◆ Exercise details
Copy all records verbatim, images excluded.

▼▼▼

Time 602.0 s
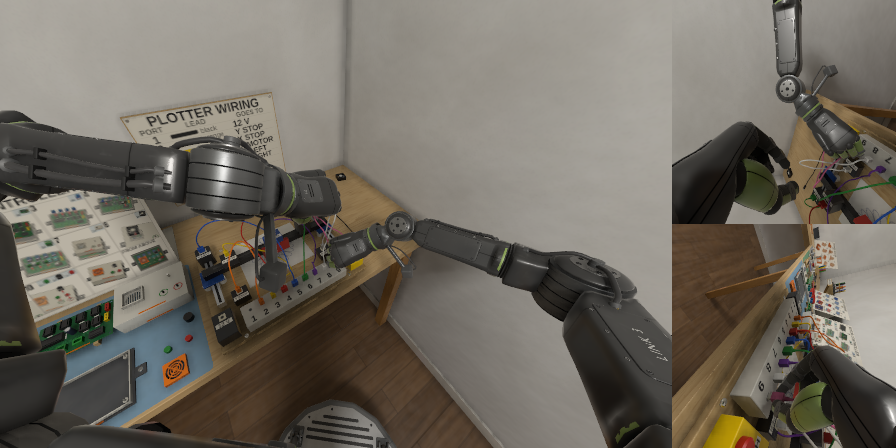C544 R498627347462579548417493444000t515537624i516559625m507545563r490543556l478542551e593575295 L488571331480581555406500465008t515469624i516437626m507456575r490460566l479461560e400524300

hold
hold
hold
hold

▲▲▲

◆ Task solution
Time 602.0 s
C544 R498627347462579548417493444000t515537624i516559625m507545563r490543556l478542551e593575295 L488571331480581555406500465008t515469624i516437626m507456575r490460566l479461560e400524300

hold
hold
hold
hold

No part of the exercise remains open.